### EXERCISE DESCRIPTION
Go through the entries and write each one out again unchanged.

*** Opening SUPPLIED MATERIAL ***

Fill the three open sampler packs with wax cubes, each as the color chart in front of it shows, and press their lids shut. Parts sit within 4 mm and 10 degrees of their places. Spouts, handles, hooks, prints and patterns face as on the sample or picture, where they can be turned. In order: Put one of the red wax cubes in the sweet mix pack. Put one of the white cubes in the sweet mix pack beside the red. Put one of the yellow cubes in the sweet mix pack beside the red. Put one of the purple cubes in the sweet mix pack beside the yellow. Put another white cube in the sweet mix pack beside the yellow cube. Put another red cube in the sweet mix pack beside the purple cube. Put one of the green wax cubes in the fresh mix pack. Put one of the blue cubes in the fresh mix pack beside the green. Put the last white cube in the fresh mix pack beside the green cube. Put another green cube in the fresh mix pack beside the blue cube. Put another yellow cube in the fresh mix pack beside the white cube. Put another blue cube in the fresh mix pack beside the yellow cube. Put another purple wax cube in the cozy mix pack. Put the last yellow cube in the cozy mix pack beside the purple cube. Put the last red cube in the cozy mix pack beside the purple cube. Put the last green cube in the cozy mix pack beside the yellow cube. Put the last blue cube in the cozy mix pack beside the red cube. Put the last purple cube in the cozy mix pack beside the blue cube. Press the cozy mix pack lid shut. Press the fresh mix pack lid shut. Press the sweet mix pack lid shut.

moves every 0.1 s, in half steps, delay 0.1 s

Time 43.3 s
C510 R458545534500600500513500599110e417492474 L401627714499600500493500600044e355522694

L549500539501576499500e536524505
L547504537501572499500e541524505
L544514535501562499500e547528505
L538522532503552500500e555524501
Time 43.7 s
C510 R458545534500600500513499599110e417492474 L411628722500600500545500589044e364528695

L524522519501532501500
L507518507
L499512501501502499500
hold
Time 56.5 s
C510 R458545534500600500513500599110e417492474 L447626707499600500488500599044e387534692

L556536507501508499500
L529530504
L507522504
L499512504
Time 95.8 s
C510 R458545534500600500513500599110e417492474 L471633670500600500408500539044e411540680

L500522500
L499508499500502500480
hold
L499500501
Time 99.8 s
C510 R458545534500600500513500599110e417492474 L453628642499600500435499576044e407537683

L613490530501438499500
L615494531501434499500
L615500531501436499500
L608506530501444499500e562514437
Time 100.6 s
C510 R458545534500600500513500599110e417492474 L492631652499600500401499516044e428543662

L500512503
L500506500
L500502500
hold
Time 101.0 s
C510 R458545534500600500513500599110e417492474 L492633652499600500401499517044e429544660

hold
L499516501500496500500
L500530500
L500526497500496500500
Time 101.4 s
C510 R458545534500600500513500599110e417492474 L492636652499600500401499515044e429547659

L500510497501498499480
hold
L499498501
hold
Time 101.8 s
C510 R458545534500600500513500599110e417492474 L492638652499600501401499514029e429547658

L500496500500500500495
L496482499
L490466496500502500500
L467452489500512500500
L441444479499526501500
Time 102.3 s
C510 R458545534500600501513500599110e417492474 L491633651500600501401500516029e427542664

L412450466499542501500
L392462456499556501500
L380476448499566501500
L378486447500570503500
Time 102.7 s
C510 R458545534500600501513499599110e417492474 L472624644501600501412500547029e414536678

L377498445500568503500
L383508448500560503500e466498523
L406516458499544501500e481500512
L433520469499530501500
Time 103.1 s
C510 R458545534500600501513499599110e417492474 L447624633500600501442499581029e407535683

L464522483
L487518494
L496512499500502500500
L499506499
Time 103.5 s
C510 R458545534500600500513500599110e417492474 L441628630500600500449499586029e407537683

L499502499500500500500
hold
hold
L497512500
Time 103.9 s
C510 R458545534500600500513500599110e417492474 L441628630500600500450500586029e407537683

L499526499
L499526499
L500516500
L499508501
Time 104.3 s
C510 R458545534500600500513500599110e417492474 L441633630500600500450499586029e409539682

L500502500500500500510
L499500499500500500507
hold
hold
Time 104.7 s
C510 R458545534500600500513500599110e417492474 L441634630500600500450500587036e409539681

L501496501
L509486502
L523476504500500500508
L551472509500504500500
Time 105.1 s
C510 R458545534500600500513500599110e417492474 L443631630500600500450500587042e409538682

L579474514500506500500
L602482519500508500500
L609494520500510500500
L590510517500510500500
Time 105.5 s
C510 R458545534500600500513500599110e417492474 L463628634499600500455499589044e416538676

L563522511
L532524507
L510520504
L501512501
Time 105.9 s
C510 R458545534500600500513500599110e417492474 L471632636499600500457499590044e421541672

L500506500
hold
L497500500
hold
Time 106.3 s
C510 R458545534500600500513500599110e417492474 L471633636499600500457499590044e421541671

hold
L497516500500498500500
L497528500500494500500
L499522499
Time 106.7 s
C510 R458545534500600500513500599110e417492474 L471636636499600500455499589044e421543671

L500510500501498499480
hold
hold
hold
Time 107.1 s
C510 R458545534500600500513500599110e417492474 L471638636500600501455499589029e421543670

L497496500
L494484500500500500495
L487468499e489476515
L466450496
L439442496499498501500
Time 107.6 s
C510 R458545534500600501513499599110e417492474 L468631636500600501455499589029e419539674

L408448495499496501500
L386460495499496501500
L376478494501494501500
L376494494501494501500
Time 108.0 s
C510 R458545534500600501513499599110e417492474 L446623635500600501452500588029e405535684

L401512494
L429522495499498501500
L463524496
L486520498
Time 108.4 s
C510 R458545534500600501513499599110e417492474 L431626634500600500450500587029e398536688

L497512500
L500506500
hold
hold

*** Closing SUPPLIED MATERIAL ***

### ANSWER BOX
Fill the three open sampler packs with wax cubes, each as the color chart in front of it shows, and press their lids shut. Parts sit within 4 mm and 10 degrees of their places. Spouts, handles, hooks, prints and patterns face as on the sample or picture, where they can be turned. In order: Put one of the red wax cubes in the sweet mix pack. Put one of the white cubes in the sweet mix pack beside the red. Put one of the yellow cubes in the sweet mix pack beside the red. Put one of the purple cubes in the sweet mix pack beside the yellow. Put another white cube in the sweet mix pack beside the yellow cube. Put another red cube in the sweet mix pack beside the purple cube. Put one of the green wax cubes in the fresh mix pack. Put one of the blue cubes in the fresh mix pack beside the green. Put the last white cube in the fresh mix pack beside the green cube. Put another green cube in the fresh mix pack beside the blue cube. Put another yellow cube in the fresh mix pack beside the white cube. Put another blue cube in the fresh mix pack beside the yellow cube. Put another purple wax cube in the cozy mix pack. Put the last yellow cube in the cozy mix pack beside the purple cube. Put the last red cube in the cozy mix pack beside the purple cube. Put the last green cube in the cozy mix pack beside the yellow cube. Put the last blue cube in the cozy mix pack beside the red cube. Put the last purple cube in the cozy mix pack beside the blue cube. Press the cozy mix pack lid shut. Press the fresh mix pack lid shut. Press the sweet mix pack lid shut.

moves every 0.1 s, in half steps, delay 0.1 s

Time 43.3 s
C510 R458545534500600500513500599110e417492474 L401627714499600500493500600044e355522694

L549500539501576499500e536524505
L547504537501572499500e541524505
L544514535501562499500e547528505
L538522532503552500500e555524501
Time 43.7 s
C510 R458545534500600500513499599110e417492474 L411628722500600500545500589044e364528695

L524522519501532501500
L507518507
L499512501501502499500
hold
Time 56.5 s
C510 R458545534500600500513500599110e417492474 L447626707499600500488500599044e387534692

L556536507501508499500
L529530504
L507522504
L499512504
Time 95.8 s
C510 R458545534500600500513500599110e417492474 L471633670500600500408500539044e411540680

L500522500
L499508499500502500480
hold
L499500501
Time 99.8 s
C510 R458545534500600500513500599110e417492474 L453628642499600500435499576044e407537683

L613490530501438499500
L615494531501434499500
L615500531501436499500
L608506530501444499500e562514437
Time 100.6 s
C510 R458545534500600500513500599110e417492474 L492631652499600500401499516044e428543662

L500512503
L500506500
L500502500
hold
Time 101.0 s
C510 R458545534500600500513500599110e417492474 L492633652499600500401499517044e429544660

hold
L499516501500496500500
L500530500
L500526497500496500500
Time 101.4 s
C510 R458545534500600500513500599110e417492474 L492636652499600500401499515044e429547659

L500510497501498499480
hold
L499498501
hold
Time 101.8 s
C510 R458545534500600500513500599110e417492474 L492638652499600501401499514029e429547658

L500496500500500500495
L496482499
L490466496500502500500
L467452489500512500500
L441444479499526501500
Time 102.3 s
C510 R458545534500600501513500599110e417492474 L491633651500600501401500516029e427542664

L412450466499542501500
L392462456499556501500
L380476448499566501500
L378486447500570503500
Time 102.7 s
C510 R458545534500600501513499599110e417492474 L472624644501600501412500547029e414536678

L377498445500568503500
L383508448500560503500e466498523
L406516458499544501500e481500512
L433520469499530501500
Time 103.1 s
C510 R458545534500600501513499599110e417492474 L447624633500600501442499581029e407535683

L464522483
L487518494
L496512499500502500500
L499506499
Time 103.5 s
C510 R458545534500600500513500599110e417492474 L441628630500600500449499586029e407537683

L499502499500500500500
hold
hold
L497512500
Time 103.9 s
C510 R458545534500600500513500599110e417492474 L441628630500600500450500586029e407537683

L499526499
L499526499
L500516500
L499508501
Time 104.3 s
C510 R458545534500600500513500599110e417492474 L441633630500600500450499586029e409539682

L500502500500500500510
L499500499500500500507
hold
hold
Time 104.7 s
C510 R458545534500600500513500599110e417492474 L441634630500600500450500587036e409539681

L501496501
L509486502
L523476504500500500508
L551472509500504500500
Time 105.1 s
C510 R458545534500600500513500599110e417492474 L443631630500600500450500587042e409538682

L579474514500506500500
L602482519500508500500
L609494520500510500500
L590510517500510500500
Time 105.5 s
C510 R458545534500600500513500599110e417492474 L463628634499600500455499589044e416538676

L563522511
L532524507
L510520504
L501512501
Time 105.9 s
C510 R458545534500600500513500599110e417492474 L471632636499600500457499590044e421541672

L500506500
hold
L497500500
hold
Time 106.3 s
C510 R458545534500600500513500599110e417492474 L471633636499600500457499590044e421541671

hold
L497516500500498500500
L497528500500494500500
L499522499
Time 106.7 s
C510 R458545534500600500513500599110e417492474 L471636636499600500455499589044e421543671

L500510500501498499480
hold
hold
hold
Time 107.1 s
C510 R458545534500600500513500599110e417492474 L471638636500600501455499589029e421543670

L497496500
L494484500500500500495
L487468499e489476515
L466450496
L439442496499498501500
Time 107.6 s
C510 R458545534500600501513499599110e417492474 L468631636500600501455499589029e419539674

L408448495499496501500
L386460495499496501500
L376478494501494501500
L376494494501494501500
Time 108.0 s
C510 R458545534500600501513499599110e417492474 L446623635500600501452500588029e405535684

L401512494
L429522495499498501500
L463524496
L486520498
Time 108.4 s
C510 R458545534500600501513499599110e417492474 L431626634500600500450500587029e398536688

L497512500
L500506500
hold
hold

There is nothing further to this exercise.